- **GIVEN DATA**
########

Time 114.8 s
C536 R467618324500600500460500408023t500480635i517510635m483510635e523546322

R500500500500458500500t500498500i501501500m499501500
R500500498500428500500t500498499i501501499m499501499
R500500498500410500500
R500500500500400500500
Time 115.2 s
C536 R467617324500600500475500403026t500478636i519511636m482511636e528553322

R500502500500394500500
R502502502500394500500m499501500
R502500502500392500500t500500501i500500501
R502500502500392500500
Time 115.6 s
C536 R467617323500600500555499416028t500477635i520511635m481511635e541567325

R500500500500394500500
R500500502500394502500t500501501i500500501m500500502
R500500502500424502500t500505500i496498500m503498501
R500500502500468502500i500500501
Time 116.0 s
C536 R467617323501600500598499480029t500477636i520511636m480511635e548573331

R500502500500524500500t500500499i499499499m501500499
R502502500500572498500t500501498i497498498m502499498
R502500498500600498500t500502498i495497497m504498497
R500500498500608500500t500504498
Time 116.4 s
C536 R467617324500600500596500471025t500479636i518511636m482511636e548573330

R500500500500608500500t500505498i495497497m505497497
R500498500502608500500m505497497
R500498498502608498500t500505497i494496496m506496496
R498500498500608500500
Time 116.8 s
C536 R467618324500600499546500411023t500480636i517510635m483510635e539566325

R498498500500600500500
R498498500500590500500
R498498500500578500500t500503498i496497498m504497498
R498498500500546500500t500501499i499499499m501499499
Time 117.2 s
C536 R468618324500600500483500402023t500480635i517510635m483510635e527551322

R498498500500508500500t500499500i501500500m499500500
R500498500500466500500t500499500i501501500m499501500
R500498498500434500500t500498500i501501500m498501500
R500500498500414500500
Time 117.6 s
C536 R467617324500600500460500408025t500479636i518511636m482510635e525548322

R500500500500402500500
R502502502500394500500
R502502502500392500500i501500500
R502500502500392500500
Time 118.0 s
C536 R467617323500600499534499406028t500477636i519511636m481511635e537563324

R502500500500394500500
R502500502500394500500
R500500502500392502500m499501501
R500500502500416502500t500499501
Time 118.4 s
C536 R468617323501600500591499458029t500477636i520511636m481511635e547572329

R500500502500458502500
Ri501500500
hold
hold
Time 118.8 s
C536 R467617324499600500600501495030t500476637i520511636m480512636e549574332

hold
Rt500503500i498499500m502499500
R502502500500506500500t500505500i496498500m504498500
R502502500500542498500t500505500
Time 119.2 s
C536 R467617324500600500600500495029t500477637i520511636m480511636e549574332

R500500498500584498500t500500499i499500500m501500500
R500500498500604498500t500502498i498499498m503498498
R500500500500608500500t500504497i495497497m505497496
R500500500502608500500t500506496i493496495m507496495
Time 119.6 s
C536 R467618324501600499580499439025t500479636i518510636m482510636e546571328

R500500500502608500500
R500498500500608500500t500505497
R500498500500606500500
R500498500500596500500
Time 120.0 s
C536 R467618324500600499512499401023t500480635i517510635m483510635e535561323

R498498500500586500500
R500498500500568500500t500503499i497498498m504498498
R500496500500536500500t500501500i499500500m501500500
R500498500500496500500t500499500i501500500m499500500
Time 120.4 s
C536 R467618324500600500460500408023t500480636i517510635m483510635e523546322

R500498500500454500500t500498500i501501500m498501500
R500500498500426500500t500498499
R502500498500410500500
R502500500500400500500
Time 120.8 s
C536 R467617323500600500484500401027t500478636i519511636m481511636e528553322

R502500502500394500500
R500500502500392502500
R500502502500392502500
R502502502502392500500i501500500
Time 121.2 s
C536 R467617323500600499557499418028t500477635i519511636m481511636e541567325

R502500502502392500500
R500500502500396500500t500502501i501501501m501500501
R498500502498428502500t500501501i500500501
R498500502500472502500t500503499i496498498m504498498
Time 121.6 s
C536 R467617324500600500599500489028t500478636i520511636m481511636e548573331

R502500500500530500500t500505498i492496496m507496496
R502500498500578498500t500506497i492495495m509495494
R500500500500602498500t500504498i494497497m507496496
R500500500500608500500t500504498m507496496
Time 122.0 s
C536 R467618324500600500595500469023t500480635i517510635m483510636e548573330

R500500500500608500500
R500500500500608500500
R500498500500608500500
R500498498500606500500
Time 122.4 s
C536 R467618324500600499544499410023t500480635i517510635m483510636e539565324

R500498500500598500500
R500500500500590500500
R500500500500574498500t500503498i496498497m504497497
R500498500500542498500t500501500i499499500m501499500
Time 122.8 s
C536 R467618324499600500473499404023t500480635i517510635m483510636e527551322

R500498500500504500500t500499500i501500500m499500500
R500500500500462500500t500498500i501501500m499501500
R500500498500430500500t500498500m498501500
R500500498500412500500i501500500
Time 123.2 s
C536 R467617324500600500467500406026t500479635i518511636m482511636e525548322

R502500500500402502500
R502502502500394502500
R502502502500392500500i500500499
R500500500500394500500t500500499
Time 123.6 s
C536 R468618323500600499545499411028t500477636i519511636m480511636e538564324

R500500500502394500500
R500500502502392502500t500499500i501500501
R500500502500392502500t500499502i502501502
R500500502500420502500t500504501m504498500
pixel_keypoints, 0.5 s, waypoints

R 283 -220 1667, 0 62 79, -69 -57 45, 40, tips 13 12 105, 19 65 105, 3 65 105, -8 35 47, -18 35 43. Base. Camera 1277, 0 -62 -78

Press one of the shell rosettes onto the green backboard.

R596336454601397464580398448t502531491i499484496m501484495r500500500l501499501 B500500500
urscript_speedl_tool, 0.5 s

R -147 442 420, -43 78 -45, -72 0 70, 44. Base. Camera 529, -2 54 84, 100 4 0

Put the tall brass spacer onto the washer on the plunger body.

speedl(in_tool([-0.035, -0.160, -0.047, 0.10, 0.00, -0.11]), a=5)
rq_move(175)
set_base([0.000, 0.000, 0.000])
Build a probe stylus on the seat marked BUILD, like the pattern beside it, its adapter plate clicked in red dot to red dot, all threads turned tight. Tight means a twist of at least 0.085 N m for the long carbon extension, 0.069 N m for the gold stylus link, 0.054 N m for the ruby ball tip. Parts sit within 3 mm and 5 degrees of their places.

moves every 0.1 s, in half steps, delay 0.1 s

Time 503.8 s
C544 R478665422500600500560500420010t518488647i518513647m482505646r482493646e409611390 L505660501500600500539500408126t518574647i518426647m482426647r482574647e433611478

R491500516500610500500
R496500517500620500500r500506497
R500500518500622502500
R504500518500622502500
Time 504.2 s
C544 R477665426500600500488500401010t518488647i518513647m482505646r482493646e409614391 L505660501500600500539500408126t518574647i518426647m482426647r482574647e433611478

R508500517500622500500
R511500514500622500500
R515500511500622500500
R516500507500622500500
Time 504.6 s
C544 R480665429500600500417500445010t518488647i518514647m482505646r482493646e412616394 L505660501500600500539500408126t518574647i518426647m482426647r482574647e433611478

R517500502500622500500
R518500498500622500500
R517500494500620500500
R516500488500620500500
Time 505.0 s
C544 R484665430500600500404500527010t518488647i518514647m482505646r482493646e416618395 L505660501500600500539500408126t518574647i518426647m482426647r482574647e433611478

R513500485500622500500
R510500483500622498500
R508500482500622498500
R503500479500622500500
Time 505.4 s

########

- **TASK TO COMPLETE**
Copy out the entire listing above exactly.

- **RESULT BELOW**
Time 114.8 s
C536 R467618324500600500460500408023t500480635i517510635m483510635e523546322

R500500500500458500500t500498500i501501500m499501500
R500500498500428500500t500498499i501501499m499501499
R500500498500410500500
R500500500500400500500
Time 115.2 s
C536 R467617324500600500475500403026t500478636i519511636m482511636e528553322

R500502500500394500500
R502502502500394500500m499501500
R502500502500392500500t500500501i500500501
R502500502500392500500
Time 115.6 s
C536 R467617323500600500555499416028t500477635i520511635m481511635e541567325

R500500500500394500500
R500500502500394502500t500501501i500500501m500500502
R500500502500424502500t500505500i496498500m503498501
R500500502500468502500i500500501
Time 116.0 s
C536 R467617323501600500598499480029t500477636i520511636m480511635e548573331

R500502500500524500500t500500499i499499499m501500499
R502502500500572498500t500501498i497498498m502499498
R502500498500600498500t500502498i495497497m504498497
R500500498500608500500t500504498
Time 116.4 s
C536 R467617324500600500596500471025t500479636i518511636m482511636e548573330

R500500500500608500500t500505498i495497497m505497497
R500498500502608500500m505497497
R500498498502608498500t500505497i494496496m506496496
R498500498500608500500
Time 116.8 s
C536 R467618324500600499546500411023t500480636i517510635m483510635e539566325

R498498500500600500500
R498498500500590500500
R498498500500578500500t500503498i496497498m504497498
R498498500500546500500t500501499i499499499m501499499
Time 117.2 s
C536 R468618324500600500483500402023t500480635i517510635m483510635e527551322

R498498500500508500500t500499500i501500500m499500500
R500498500500466500500t500499500i501501500m499501500
R500498498500434500500t500498500i501501500m498501500
R500500498500414500500
Time 117.6 s
C536 R467617324500600500460500408025t500479636i518511636m482510635e525548322

R500500500500402500500
R502502502500394500500
R502502502500392500500i501500500
R502500502500392500500
Time 118.0 s
C536 R467617323500600499534499406028t500477636i519511636m481511635e537563324

R502500500500394500500
R502500502500394500500
R500500502500392502500m499501501
R500500502500416502500t500499501
Time 118.4 s
C536 R468617323501600500591499458029t500477636i520511636m481511635e547572329

R500500502500458502500
Ri501500500
hold
hold
Time 118.8 s
C536 R467617324499600500600501495030t500476637i520511636m480512636e549574332

hold
Rt500503500i498499500m502499500
R502502500500506500500t500505500i496498500m504498500
R502502500500542498500t500505500
Time 119.2 s
C536 R467617324500600500600500495029t500477637i520511636m480511636e549574332

R500500498500584498500t500500499i499500500m501500500
R500500498500604498500t500502498i498499498m503498498
R500500500500608500500t500504497i495497497m505497496
R500500500502608500500t500506496i493496495m507496495
Time 119.6 s
C536 R467618324501600499580499439025t500479636i518510636m482510636e546571328

R500500500502608500500
R500498500500608500500t500505497
R500498500500606500500
R500498500500596500500
Time 120.0 s
C536 R467618324500600499512499401023t500480635i517510635m483510635e535561323

R498498500500586500500
R500498500500568500500t500503499i497498498m504498498
R500496500500536500500t500501500i499500500m501500500
R500498500500496500500t500499500i501500500m499500500
Time 120.4 s
C536 R467618324500600500460500408023t500480636i517510635m483510635e523546322

R500498500500454500500t500498500i501501500m498501500
R500500498500426500500t500498499
R502500498500410500500
R502500500500400500500
Time 120.8 s
C536 R467617323500600500484500401027t500478636i519511636m481511636e528553322

R502500502500394500500
R500500502500392502500
R500502502500392502500
R502502502502392500500i501500500
Time 121.2 s
C536 R467617323500600499557499418028t500477635i519511636m481511636e541567325

R502500502502392500500
R500500502500396500500t500502501i501501501m501500501
R498500502498428502500t500501501i500500501
R498500502500472502500t500503499i496498498m504498498
Time 121.6 s
C536 R467617324500600500599500489028t500478636i520511636m481511636e548573331

R502500500500530500500t500505498i492496496m507496496
R502500498500578498500t500506497i492495495m509495494
R500500500500602498500t500504498i494497497m507496496
R500500500500608500500t500504498m507496496
Time 122.0 s
C536 R467618324500600500595500469023t500480635i517510635m483510636e548573330

R500500500500608500500
R500500500500608500500
R500498500500608500500
R500498498500606500500
Time 122.4 s
C536 R467618324500600499544499410023t500480635i517510635m483510636e539565324

R500498500500598500500
R500500500500590500500
R500500500500574498500t500503498i496498497m504497497
R500498500500542498500t500501500i499499500m501499500
Time 122.8 s
C536 R467618324499600500473499404023t500480635i517510635m483510636e527551322

R500498500500504500500t500499500i501500500m499500500
R500500500500462500500t500498500i501501500m499501500
R500500498500430500500t500498500m498501500
R500500498500412500500i501500500
Time 123.2 s
C536 R467617324500600500467500406026t500479635i518511636m482511636e525548322

R502500500500402502500
R502502502500394502500
R502502502500392500500i500500499
R500500500500394500500t500500499
Time 123.6 s
C536 R468618323500600499545499411028t500477636i519511636m480511636e538564324

R500500500502394500500
R500500502502392502500t500499500i501500501
R500500502500392502500t500499502i502501502
R500500502500420502500t500504501m504498500
pixel_keypoints, 0.5 s, waypoints

R 283 -220 1667, 0 62 79, -69 -57 45, 40, tips 13 12 105, 19 65 105, 3 65 105, -8 35 47, -18 35 43. Base. Camera 1277, 0 -62 -78

Press one of the shell rosettes onto the green backboard.

R596336454601397464580398448t502531491i499484496m501484495r500500500l501499501 B500500500
urscript_speedl_tool, 0.5 s

R -147 442 420, -43 78 -45, -72 0 70, 44. Base. Camera 529, -2 54 84, 100 4 0

Put the tall brass spacer onto the washer on the plunger body.

speedl(in_tool([-0.035, -0.160, -0.047, 0.10, 0.00, -0.11]), a=5)
rq_move(175)
set_base([0.000, 0.000, 0.000])
Build a probe stylus on the seat marked BUILD, like the pattern beside it, its adapter plate clicked in red dot to red dot, all threads turned tight. Tight means a twist of at least 0.085 N m for the long carbon extension, 0.069 N m for the gold stylus link, 0.054 N m for the ruby ball tip. Parts sit within 3 mm and 5 degrees of their places.

moves every 0.1 s, in half steps, delay 0.1 s

Time 503.8 s
C544 R478665422500600500560500420010t518488647i518513647m482505646r482493646e409611390 L505660501500600500539500408126t518574647i518426647m482426647r482574647e433611478

R491500516500610500500
R496500517500620500500r500506497
R500500518500622502500
R504500518500622502500
Time 504.2 s
C544 R477665426500600500488500401010t518488647i518513647m482505646r482493646e409614391 L505660501500600500539500408126t518574647i518426647m482426647r482574647e433611478

R508500517500622500500
R511500514500622500500
R515500511500622500500
R516500507500622500500
Time 504.6 s
C544 R480665429500600500417500445010t518488647i518514647m482505646r482493646e412616394 L505660501500600500539500408126t518574647i518426647m482426647r482574647e433611478

R517500502500622500500
R518500498500622500500
R517500494500620500500
R516500488500620500500
Time 505.0 s
C544 R484665430500600500404500527010t518488647i518514647m482505646r482493646e416618395 L505660501500600500539500408126t518574647i518426647m482426647r482574647e433611478

R513500485500622500500
R510500483500622498500
R508500482500622498500
R503500479500622500500
Time 505.4 s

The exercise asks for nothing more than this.